BRADENTON, Fla. — The Georgia Supreme Court in a unanimous decision yesterday ruled that the state’s constitution prohibits Atlanta from using school tax revenue to secure tax allocation district bonds financing its BeltLine project.

The ruling, city officials and attorneys said, not only represents a setback for the nearly $2 billion BeltLine project, but also redevelopment efforts across the state dependent upon bond financing through tax allocation districts that use tax increment financing.

Despite passionate pleadings asking them to consider the benefits to Atlanta the BeltLine could provide, justices in an eight-page opinion largely ignored the project except to reference to it by title.

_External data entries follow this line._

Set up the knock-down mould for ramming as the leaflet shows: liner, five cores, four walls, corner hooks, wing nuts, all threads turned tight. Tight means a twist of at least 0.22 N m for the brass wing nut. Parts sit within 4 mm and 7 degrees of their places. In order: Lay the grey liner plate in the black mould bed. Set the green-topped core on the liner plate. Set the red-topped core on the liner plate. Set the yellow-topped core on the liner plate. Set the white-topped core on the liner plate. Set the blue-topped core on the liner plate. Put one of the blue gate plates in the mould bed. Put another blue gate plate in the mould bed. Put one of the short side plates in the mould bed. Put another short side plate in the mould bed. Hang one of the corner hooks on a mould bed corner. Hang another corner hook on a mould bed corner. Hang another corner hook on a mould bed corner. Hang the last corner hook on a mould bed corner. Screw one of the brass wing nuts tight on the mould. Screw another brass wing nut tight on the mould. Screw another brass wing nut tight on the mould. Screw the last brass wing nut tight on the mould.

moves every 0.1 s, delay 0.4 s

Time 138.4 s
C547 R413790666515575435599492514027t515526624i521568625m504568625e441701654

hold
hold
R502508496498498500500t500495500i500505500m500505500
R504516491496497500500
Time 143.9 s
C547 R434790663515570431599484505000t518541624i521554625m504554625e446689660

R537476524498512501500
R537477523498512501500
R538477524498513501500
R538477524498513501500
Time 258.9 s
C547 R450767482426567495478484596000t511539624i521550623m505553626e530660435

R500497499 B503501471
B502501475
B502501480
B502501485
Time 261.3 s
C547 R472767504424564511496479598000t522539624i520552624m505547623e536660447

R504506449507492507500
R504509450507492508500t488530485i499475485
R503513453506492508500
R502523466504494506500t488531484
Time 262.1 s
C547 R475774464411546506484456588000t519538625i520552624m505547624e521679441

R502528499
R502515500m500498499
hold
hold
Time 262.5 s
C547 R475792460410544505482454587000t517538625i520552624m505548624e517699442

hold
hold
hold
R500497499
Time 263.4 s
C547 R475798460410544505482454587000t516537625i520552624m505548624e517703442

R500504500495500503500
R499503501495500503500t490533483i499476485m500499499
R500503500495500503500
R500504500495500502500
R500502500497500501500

They overturned a lower court’s validation of $200 million of TAD bonds sought by the city with the support of Fulton County and the Atlanta Independent School System.

“We hold that certain proposed funding for the BeltLine plan violates the Educational Purpose Clause” of the state constitution, their opinion said. “School taxes cannot be used to fund the BeltLine plan which provides a benefit to all citizens, and which has little, if any, nexus to the actual operation of public schools in the city of Atlanta.”

The BeltLine is envisioned as a 22-mile transit, park, and redevelopment project that loops around the city’s inner core. Loss of the school tax revenue reduces anticipated public funding, which was $1 .8 billion, by approximately $800 million, Atlanta Mayor Shirley Franklin said.

“What it will mean is the city of Atlanta and Fulton County can continue with the BeltLine, but only using the tax revenue, the incremental financing, based on tax revenue from the city and the county which is approximately half,” Franklin said in an interview yesterday. “So, the project is going forward. It will not go forward with funding underwritten by educational dollars.”

Franklin said the city would look for other partnerships — federal, state, or private — to make up for the loss of the school revenue.

TADs and tax increment bond financing, were authorized in 1985 when the Georgia Legislature enacted the Redevelopment Powers Law to fund infrastructure and other redevelopment costs in blighted areas.

Georgia law requires TAD bonds to be validated. Those that were validated and sold with a school district revenue pledge before the Supreme Court ruling are protected, said Sharon Gay, a partner at McKenna Long ft Aldridge LLP, a law firm that touts its service representing TADs.

Gay added that the city faces a daunting task asking the high court to reconsider its decision, given that it was unanimous.

“It was a decision in the context of the Atlanta BeltLine, but of course it has statewide implications,” said Gay, who fielded calls from clients much of yesterday. “There are dozens of economic revitalization projects.